The decision was made in light of the "grave national security risks and privacy concerns of the hundreds of thousands of visitors annually," according to White House Communications Director Michael Dubke.
He said the administration would instead follow a legal precedent based on a 2013 court ruling that determined visitor logs were presidential records and not subject to the Freedom of Information Act.
The move, first reported
by Time magazine, is a break from the previous administration, which established a website where users could search records of people cleared into the White House complex for meetings and events.
The Obama administration created that service after lawsuits demanding the release of the visitor records. During his tenure, Obama's administration released millions of visitor records, which are still accessible online. The records were not available instantaneously, however, and often took months before they were posted online.
Former administration officials said the visitor records -- which are created when someone without a permanent credential submits their information to the Secret Service -- were parsed monthly to remove any potentially sensitive meetings from the official record.
Officials said that sensitive meetings -- including interviews of potential Supreme Court justices and huddles with top national security officials -- were scrubbed from the official records. The Obama administration also maintained that guests at private social gatherings, which the Obamas held occasionally in their private residence, were exempt from having their names listed on the logs.
The records that were released contained information about who a visitor was meeting within the White House complex, what time they arrived, and how long they remained inside.
The Trump administration was sued this week by several watchdog groups seeking access to the records, which have not been released since Trump took office, insisting the records are actually the property of the Secret Service, which is subject to the Freedom of Information Act.
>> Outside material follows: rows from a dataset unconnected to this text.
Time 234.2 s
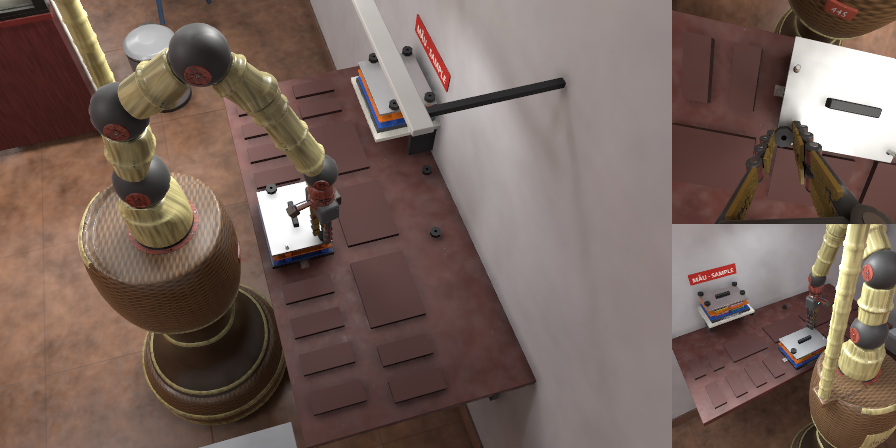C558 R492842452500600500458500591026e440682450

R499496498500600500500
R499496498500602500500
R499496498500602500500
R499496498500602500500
Democrats in Congress have also introduced legislation that would require the Trump administration to maintain and disclose the names of visitors at places aside the White House where he conducts business, including his private Mar-a-Lago club in Florida.
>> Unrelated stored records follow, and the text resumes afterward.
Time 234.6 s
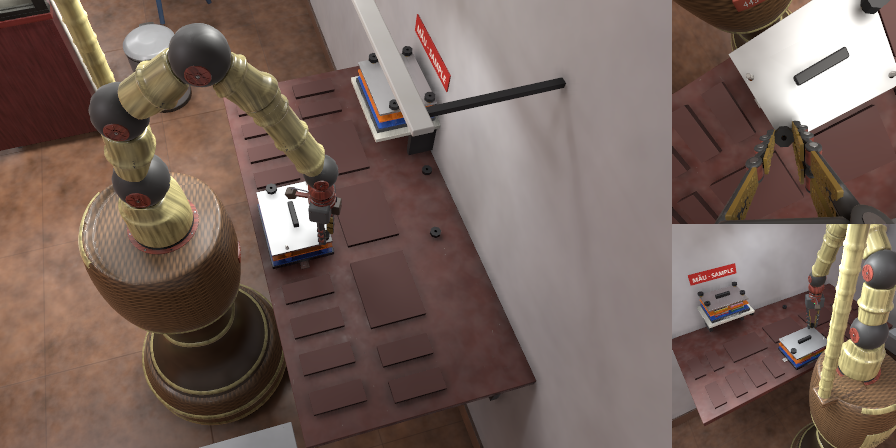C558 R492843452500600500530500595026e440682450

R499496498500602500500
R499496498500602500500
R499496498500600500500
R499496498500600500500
On Friday, Dubke defended the White House's decision by citing other areas he said was demonstrating new levels of transparency.
"By instituting historic restrictions on lobbying to close the revolving door, expanding and elevating ethics within the White House Counsel's office, and opening the White House press briefing room to media outlets that otherwise cannot gain access, the Trump administration has broken new ground in ensuring our government is both ethical and accessible to the American people," Dubke said.
The Citizens of Responsibility and Ethics in Washington, a group that's taken legal action pursuing the records' release, blasted the Trump administration's decision Friday.
"It's disappointing that the man who promised to 'drain the swamp' just took a massive step away from transparency by refusing the release the White House visitor logs that the American people have grown accustomed to accessing over the last six years and that provide indispensable information about who is seeking to influence the president," said Noah Bookbinder, the executive director of CREW.
"The Obama administration agreed to release the visitor logs in response to our lawsuits, and despite the Trump administration's worry over 'grave national security risks and concerns,' only positives for the American people came out of them," Bookbinder said. "This week, we sued the Trump administration to make sure they would continue to release the logs. It looks like we'll see them in court."